Nous proposons dans cet article de mesurer la distance avec le pire, de mesurer où nous en sommes avec le totalitarisme. L’échelle du pire est une bonne échelle car on nous vend en ce moment l’échelle du meilleur, l’échelle du Bien absolu, du meilleur des mondes, l’hagiographie de Pangloss qui n’est plus un homme unique dans un conte mais tout un amas de gouvernants dans le monde entier. Un tel excès dans un sens mérite l’excès dans l’autre sens. Nous osons parler de la question du totalitarisme et Hannah Arendt va nous guider.
Hannah Arendt définit le totalitarisme comme « la forme de gouvernement avec laquelle la coexistence n’est pas possible » , « qui ne tolère la libre initiative dans aucun domaine de l’existence » et qui va ainsi étendre une domination au-delà de la dictature, qui vise seulement l’élimination des opposants politiques, et au-delà de la tyrannie qui soumet le peuple à un seul par la violence. Elle nous conseille d’employer le mot avec prudence, nous allons y veiller.

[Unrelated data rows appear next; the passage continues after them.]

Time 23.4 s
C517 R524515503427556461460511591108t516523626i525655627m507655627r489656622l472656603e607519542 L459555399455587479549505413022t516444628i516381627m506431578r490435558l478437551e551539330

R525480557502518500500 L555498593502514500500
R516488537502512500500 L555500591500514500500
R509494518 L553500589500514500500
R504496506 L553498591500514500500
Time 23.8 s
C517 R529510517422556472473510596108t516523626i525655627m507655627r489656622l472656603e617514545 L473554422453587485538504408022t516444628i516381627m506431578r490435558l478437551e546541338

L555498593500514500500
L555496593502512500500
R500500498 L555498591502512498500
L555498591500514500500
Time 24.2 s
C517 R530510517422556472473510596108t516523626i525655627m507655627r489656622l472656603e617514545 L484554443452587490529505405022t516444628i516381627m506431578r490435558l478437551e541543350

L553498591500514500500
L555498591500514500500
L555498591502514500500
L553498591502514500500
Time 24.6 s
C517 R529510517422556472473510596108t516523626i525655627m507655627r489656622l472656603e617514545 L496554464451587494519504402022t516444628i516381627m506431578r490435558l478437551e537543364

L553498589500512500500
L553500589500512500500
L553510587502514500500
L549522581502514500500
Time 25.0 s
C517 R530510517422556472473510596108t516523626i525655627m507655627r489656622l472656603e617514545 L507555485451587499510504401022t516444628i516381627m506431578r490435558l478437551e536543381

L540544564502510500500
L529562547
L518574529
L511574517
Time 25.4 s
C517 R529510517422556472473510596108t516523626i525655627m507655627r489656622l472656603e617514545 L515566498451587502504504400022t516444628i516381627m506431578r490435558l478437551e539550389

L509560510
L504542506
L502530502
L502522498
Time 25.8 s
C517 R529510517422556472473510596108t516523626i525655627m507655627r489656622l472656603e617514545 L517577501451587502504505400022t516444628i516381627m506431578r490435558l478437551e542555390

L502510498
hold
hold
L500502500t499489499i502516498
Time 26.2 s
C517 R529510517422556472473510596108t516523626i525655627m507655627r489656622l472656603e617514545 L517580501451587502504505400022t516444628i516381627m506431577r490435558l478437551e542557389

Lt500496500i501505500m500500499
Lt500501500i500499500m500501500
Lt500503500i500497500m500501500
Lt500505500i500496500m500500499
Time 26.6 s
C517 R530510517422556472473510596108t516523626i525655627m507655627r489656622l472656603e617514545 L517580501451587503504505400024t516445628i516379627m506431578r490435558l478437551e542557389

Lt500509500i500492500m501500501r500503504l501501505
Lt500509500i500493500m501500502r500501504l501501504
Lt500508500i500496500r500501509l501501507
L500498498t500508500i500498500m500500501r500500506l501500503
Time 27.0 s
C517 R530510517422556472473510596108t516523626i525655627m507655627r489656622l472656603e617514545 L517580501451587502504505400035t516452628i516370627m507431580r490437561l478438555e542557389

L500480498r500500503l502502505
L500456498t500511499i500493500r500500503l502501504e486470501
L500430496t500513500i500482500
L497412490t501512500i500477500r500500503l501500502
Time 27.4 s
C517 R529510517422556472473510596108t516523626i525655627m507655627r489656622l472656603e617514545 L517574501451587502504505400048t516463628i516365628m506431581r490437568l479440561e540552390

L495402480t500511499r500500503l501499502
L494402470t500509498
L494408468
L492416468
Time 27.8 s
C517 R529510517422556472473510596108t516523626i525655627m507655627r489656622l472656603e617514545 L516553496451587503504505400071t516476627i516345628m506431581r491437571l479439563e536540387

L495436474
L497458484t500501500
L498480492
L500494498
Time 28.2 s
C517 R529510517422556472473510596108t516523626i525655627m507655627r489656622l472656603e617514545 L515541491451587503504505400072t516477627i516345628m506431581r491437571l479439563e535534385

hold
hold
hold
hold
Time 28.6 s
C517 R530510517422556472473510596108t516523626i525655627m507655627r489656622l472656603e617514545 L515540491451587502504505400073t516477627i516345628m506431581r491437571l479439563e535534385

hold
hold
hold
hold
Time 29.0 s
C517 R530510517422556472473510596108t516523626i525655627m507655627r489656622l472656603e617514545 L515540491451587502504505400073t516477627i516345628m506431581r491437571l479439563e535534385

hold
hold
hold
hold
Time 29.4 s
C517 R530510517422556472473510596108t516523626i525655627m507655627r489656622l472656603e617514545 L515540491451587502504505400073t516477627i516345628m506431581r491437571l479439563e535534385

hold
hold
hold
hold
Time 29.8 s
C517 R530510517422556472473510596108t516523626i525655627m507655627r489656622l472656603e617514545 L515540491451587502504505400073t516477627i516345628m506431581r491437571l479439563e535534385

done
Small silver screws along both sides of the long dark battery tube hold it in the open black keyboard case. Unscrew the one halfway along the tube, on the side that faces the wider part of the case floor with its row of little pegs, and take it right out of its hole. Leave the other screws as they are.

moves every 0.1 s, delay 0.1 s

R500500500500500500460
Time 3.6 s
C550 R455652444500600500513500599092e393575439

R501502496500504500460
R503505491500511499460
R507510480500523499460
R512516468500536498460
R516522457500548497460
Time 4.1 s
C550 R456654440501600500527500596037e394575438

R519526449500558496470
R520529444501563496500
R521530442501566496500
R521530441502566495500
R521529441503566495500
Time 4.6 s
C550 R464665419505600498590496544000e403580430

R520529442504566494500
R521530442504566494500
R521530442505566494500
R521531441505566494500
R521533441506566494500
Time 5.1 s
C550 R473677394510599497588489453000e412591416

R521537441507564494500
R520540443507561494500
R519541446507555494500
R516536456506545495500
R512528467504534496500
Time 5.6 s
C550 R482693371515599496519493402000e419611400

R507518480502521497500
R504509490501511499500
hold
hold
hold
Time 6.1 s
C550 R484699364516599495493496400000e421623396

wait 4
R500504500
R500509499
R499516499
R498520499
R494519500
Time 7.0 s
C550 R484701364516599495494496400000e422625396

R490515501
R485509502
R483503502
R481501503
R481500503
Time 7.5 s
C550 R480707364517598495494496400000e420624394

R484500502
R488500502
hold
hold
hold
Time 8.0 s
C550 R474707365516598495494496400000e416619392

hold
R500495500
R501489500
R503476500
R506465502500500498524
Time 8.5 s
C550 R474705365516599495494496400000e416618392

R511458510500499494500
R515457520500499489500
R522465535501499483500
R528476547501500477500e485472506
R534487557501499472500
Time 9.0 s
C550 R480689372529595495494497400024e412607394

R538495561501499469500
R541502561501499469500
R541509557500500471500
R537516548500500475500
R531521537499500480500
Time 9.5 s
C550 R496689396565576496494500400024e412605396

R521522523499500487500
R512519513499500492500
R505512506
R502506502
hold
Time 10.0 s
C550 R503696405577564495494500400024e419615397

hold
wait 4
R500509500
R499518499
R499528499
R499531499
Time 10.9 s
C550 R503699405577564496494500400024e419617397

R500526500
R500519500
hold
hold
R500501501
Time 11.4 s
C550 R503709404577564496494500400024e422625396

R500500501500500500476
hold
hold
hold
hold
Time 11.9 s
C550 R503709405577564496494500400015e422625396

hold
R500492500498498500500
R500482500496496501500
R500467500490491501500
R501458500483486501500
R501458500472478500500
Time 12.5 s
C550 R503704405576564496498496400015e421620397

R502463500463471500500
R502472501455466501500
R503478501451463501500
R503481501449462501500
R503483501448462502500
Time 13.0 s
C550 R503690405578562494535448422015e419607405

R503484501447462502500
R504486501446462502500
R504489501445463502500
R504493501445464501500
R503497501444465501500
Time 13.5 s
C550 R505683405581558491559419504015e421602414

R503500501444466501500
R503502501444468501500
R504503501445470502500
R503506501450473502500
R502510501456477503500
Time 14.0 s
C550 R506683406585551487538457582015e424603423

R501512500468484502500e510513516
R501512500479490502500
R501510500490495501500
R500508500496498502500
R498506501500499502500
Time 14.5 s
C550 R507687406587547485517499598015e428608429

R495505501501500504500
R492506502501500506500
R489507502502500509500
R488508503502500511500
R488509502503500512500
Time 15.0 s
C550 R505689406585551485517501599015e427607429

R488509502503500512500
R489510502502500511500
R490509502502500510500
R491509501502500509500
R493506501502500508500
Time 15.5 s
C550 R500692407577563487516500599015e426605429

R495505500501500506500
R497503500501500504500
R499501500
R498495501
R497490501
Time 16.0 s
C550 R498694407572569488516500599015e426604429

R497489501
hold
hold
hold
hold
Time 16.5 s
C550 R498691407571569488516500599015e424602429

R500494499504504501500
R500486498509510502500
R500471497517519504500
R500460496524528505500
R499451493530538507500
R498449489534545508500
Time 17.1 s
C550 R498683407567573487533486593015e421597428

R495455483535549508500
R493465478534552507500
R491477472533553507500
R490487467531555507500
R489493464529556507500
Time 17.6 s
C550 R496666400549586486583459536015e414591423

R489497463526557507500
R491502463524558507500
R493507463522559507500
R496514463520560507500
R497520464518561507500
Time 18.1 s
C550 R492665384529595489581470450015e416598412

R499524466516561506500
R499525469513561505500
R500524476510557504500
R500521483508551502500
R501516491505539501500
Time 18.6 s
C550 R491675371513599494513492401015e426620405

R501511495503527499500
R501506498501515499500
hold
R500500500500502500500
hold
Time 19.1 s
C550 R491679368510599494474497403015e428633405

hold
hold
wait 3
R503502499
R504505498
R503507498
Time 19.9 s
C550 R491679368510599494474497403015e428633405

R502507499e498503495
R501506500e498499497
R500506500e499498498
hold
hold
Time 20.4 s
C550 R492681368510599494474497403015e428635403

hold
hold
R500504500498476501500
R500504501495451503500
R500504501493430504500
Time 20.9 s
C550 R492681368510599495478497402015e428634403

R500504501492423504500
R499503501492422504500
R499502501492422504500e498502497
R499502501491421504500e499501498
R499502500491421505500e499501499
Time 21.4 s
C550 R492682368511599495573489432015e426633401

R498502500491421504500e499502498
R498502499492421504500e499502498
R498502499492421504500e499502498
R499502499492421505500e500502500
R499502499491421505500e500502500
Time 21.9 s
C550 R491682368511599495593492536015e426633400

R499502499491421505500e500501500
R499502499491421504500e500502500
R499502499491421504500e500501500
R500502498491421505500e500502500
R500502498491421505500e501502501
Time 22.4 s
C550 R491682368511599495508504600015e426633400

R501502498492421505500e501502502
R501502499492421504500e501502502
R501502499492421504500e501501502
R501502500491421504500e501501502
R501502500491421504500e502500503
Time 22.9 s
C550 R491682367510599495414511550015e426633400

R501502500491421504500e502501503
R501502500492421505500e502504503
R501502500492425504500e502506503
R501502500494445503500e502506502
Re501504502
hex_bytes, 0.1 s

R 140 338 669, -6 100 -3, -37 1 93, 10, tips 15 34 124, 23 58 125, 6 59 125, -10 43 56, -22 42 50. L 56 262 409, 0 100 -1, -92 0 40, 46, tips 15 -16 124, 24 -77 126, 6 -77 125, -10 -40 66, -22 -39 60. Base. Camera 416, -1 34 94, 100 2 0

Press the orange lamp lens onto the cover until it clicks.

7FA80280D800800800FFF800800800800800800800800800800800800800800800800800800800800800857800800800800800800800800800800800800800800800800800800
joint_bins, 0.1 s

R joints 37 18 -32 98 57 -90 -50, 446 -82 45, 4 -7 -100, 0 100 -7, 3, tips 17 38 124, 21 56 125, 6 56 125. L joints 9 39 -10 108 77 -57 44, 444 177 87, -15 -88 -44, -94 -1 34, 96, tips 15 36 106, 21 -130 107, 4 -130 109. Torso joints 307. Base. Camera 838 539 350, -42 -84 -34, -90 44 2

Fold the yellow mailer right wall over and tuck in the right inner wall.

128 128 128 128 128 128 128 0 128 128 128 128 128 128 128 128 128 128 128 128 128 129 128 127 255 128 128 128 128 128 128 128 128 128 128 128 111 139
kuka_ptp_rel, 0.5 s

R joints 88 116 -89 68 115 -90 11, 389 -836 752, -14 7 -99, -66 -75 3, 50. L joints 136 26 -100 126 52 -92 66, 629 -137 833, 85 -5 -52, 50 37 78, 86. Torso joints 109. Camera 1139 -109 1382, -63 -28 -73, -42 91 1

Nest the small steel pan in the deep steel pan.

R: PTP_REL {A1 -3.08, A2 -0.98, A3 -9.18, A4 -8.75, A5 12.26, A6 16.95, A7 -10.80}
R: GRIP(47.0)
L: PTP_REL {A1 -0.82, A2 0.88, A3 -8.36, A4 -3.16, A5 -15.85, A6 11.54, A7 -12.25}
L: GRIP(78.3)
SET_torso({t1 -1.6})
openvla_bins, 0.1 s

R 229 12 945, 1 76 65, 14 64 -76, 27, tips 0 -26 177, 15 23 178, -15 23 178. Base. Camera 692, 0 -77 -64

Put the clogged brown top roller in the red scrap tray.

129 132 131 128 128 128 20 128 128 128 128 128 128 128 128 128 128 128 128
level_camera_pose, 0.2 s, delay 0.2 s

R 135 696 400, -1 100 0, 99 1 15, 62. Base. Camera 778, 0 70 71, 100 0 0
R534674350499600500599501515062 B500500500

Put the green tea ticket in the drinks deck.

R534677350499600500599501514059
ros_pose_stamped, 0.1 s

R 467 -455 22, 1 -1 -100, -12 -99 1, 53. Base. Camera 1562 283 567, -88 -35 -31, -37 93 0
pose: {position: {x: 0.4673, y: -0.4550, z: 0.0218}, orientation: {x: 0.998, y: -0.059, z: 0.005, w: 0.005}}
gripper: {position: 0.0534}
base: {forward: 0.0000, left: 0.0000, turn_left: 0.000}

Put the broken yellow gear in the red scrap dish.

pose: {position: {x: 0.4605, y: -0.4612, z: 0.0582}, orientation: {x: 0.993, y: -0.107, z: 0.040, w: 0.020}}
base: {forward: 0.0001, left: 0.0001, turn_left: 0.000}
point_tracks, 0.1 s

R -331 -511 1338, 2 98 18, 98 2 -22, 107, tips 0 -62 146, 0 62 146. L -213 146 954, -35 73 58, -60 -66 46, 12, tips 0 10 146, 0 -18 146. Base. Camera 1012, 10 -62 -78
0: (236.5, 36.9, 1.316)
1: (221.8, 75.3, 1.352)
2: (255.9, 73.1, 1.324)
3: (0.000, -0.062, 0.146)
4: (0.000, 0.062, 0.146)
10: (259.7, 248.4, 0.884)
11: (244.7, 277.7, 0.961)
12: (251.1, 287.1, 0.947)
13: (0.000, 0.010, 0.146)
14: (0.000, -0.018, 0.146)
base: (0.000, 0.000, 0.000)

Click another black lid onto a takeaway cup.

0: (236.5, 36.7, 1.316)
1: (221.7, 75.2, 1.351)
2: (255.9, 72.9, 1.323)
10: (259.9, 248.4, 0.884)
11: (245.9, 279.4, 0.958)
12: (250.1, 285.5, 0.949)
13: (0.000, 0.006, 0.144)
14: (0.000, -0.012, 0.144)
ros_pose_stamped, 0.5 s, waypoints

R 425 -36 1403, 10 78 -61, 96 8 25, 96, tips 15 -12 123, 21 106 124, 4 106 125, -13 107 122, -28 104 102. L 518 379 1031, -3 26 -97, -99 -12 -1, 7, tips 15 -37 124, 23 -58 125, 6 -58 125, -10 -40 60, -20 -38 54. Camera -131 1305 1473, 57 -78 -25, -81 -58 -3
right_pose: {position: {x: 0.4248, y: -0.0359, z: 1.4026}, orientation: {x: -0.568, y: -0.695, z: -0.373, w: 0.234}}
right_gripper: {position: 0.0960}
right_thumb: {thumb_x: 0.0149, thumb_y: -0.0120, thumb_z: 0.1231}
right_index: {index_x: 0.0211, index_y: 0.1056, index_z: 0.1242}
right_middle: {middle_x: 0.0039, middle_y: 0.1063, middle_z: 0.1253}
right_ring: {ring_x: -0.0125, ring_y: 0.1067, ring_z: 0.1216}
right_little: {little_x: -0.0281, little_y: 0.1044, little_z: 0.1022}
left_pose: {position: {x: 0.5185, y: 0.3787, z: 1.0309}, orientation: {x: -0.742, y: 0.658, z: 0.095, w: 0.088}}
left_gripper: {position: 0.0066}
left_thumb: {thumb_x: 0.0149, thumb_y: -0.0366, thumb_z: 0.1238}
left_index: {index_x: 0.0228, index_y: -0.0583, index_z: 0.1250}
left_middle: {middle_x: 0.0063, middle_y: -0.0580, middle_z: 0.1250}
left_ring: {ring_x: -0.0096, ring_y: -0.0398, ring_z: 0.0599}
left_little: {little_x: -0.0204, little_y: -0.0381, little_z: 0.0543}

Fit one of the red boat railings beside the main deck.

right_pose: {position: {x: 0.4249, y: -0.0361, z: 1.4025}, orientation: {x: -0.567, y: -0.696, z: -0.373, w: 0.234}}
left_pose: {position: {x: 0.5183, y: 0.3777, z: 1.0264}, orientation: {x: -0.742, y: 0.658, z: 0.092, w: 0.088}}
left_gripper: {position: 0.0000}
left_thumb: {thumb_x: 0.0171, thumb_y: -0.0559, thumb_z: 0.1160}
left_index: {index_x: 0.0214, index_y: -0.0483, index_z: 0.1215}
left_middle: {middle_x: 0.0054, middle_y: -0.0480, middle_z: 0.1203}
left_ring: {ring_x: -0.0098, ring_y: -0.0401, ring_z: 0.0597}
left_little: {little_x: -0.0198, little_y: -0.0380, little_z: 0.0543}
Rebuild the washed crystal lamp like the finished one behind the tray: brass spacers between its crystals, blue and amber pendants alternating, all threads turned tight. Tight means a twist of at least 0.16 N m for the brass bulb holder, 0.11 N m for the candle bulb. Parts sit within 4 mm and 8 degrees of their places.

La thèse principale de Arendt est que le totalitarisme est rendu possible par une adhésion des masses avides d’un espoir politique mais complètement désintéressées par l’offre existante. Elles sont alors facilement animées par une proposition radicale et cohérente. Ces masses existent tout à fait aujourd’hui. Contrairement à une idée médiatiquement répandue, ces masses contemporaines ne sont pas celles qui font le lit du populisme car la proposition des populistes n’est absolument pas totalisante : elle est au contraire protectionniste et vise à rendre les nations les plus étanches possibles. C’est le projet d’un monde ouvert et économiquement unifié qui constitue à notre époque une idéologie radicale. Il n’y a rien de plus radical que de penser les individus comme mondialement interchangeables, de penser possible de construire un système d’extension généralisée des mêmes règles à l’ensemble du globe, dans lequel chaque leader intérieur ou multipolaire (les fameux GAFA) espère pouvoir accaparer la plus grande sphère de pouvoirs et d’influence. La Chine est excellente à ce jeu. La France actuelle souhaite jouer aussi, croyant peut-être avoir une chance comme les élites européennes de 1930 pensaient aussi orgueilleusement avoir leur part au communisme ou au national-socialisme. Ce faisant elle prépare son arsenal législatif (sécurité globale, état d’urgence sanitaire, …) qui sera tout prêt à se retourner contre elle quand elle aura perdu la partie.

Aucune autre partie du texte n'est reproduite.